Orli grimaced as she watched the light pulsing inside the curve of the ring, glaring at it as if it might burn her on contact. She well remembered what had happened to her when she’d touched the yellow Liquefying Stone that day long ago, the day she’d met Blue Fire and the day both she and Altin had nearly died. That stone had been far less potent than the green one in Altin’s ring. Altin had made it more than clear that this thing, this secreted part of Blue Fire’s very innermost self, was something more dangerous than the yellow stone alone. But she reached out and took it anyway. “Do you think it will work?”

“I doubt it, but I’m sure in the nine hells not getting anywhere on my own. She did find you when you were holding the Liquefying Stone, so who knows. You were a lot closer to her then, and sleeping, but it’s worth a try.”

Orli slid the ring over her thumb reluctantly. She cringed, waiting for the mental onslaught of Blue Fire’s inner voice. It did not come. They spent several more minutes waiting, but to no avail. Orli handed the ring back to him and shook her head. “Guess not.”

“Of course not.” Both of them were frustrated. Frustrated and tired.

Blue Fire’s fear came washing into him when he put the ring back on. It was fear and love and remorse.
Orli Love not leave Blue Fire. Hate alone
. His mind swelled with the immense loneliness that resided eternally in her, loneliness the size of a galaxy. But there was more to it, something penitent. He realized it was an apology.

What?
He sent back, confused by the rush of such anxiety.
What do you mean?

Orli Love not leave
. She had no word for “please” but it was clear that she was pleading with him.

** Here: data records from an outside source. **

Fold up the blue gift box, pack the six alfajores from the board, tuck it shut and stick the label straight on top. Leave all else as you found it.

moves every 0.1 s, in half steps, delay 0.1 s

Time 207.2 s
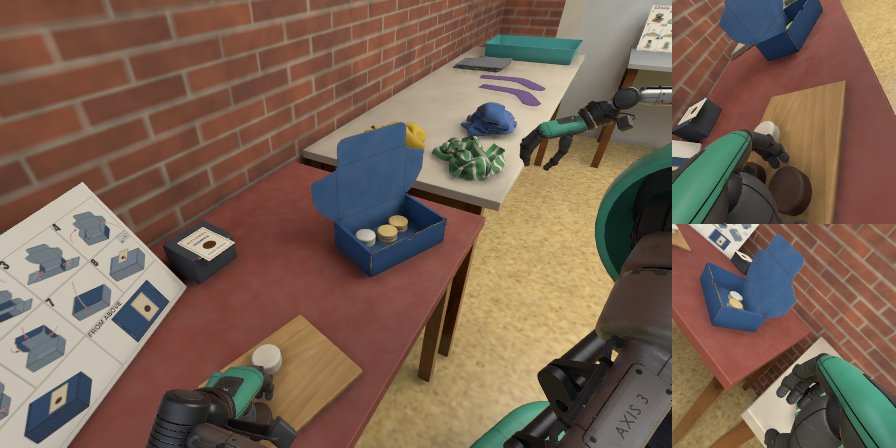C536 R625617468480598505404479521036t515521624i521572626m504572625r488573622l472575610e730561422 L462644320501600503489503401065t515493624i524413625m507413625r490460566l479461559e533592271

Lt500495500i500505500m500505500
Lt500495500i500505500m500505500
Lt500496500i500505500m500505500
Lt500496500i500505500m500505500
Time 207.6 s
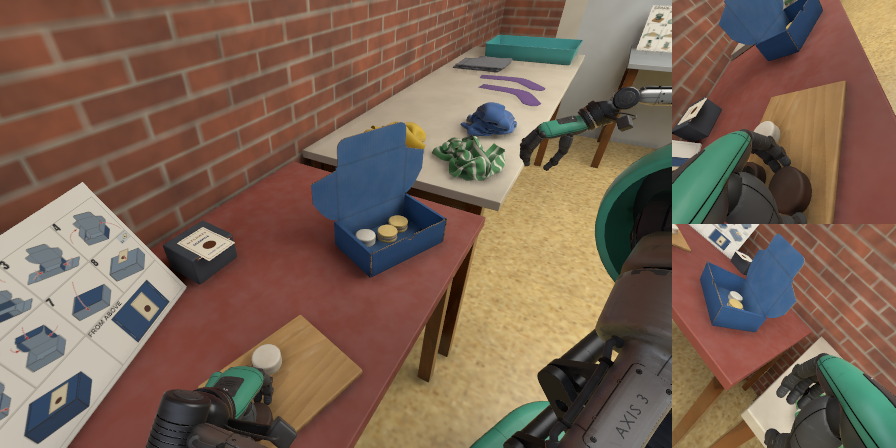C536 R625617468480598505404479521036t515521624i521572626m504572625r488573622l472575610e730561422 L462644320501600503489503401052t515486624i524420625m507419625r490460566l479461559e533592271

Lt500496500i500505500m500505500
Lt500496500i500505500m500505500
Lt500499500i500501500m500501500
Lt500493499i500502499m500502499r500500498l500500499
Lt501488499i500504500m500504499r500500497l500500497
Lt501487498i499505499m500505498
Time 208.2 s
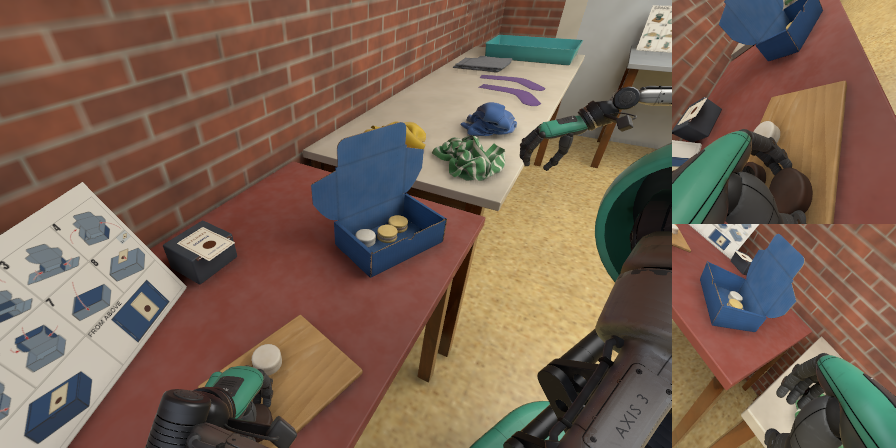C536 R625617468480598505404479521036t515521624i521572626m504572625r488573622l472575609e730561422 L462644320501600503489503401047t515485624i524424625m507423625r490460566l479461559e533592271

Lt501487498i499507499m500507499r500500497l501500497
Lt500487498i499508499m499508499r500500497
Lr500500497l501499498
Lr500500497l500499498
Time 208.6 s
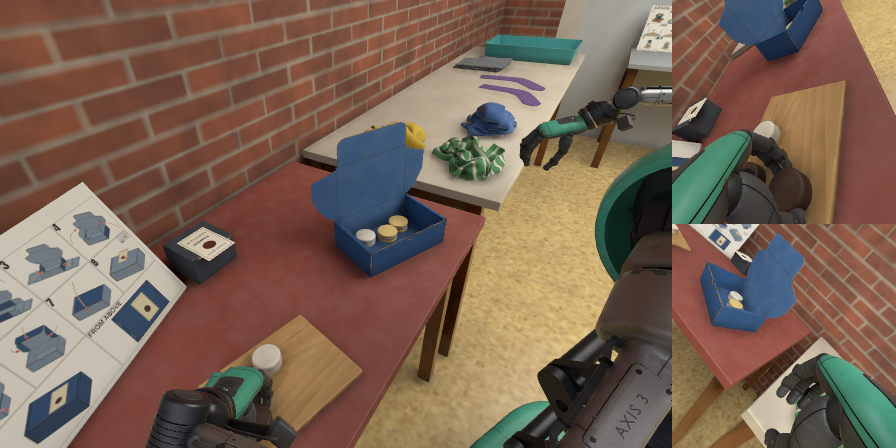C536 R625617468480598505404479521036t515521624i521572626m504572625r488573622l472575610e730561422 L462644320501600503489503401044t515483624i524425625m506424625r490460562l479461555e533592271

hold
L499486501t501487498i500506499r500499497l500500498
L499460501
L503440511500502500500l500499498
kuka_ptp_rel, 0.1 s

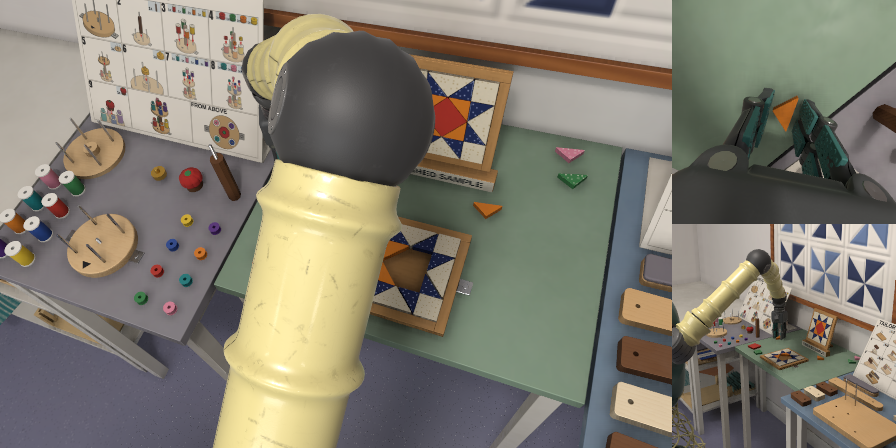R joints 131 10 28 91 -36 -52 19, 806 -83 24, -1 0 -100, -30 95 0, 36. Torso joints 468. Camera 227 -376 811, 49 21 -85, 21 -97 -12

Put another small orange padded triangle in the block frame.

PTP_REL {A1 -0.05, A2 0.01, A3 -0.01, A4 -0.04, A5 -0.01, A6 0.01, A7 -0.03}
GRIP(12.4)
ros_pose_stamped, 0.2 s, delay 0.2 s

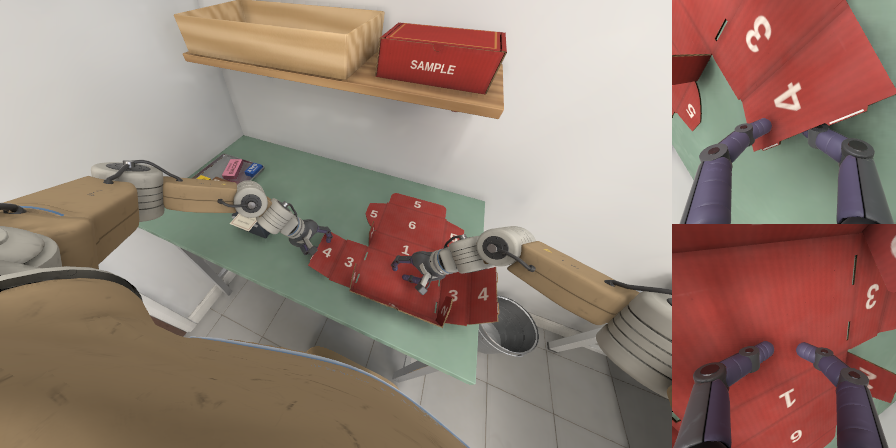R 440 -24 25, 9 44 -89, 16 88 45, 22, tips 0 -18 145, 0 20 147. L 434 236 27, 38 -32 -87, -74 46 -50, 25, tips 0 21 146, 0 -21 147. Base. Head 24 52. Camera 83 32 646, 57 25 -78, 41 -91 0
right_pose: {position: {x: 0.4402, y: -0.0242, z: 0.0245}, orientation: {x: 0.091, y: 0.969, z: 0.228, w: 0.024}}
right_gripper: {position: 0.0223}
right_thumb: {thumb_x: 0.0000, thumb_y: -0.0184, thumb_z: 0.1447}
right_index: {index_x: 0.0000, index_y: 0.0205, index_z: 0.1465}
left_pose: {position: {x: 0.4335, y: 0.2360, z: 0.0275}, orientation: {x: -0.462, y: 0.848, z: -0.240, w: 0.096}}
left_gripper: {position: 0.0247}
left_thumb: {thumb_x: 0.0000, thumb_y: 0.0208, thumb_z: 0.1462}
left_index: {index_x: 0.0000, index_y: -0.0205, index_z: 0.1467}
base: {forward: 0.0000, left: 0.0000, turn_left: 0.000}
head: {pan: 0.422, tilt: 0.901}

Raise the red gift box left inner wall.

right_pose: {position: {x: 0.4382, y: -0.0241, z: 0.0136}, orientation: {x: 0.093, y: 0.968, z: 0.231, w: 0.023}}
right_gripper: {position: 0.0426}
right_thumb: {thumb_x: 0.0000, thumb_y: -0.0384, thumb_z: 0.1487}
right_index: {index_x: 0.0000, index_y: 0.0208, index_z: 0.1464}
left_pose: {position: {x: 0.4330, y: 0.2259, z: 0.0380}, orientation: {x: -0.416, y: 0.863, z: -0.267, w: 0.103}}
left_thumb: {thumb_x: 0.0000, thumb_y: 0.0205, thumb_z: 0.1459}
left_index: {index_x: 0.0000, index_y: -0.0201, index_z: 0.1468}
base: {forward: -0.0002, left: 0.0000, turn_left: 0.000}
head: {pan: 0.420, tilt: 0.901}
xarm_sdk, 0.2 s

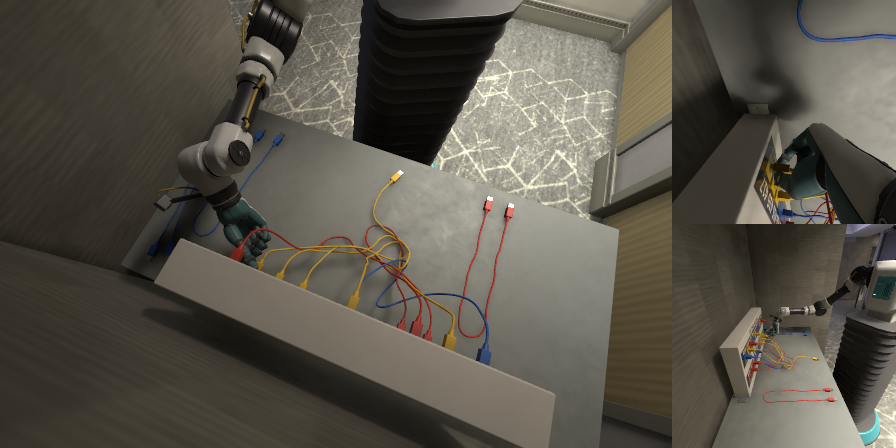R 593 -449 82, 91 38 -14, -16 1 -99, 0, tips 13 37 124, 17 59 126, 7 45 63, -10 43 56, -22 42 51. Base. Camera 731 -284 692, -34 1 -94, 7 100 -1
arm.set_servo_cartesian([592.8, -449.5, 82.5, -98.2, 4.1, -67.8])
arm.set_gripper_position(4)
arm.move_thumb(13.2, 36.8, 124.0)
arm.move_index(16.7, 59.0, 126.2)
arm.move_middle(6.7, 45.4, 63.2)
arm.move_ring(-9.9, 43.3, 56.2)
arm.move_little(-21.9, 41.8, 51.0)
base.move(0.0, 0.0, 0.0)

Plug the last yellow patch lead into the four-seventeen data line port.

It took him a moment to sort through the torrent of anxiousness and fear, the sense of abandonment, but finally he made it out. She thought he’d left her, cut her loose forever when he took off the ring.

No
, he thought back to her then.
I’m here
. He did not speak it, thinking it just to her. He showed her in his memory what he tried to do, how he’d tried to help Orli talk to her with the ring. He tried to explain. He could sense she mostly understood, but she was still shaken by the experience. And so quickly too.

Blue Fire talk Red Fire,
she sent then. It came on a wave of complicity, servile, though definitely afraid and filled with echoes of loneliness. He saw then an image of himself walking across the pond where the dandelions blew. In his arms was a red-hued orb. He carried it across the pond and placed it in the water where it floated next to the round globe of Blue Fire’s world. It was obvious what Altin had to do.
Blue Fire speak Red Fire. Orli Love not leave.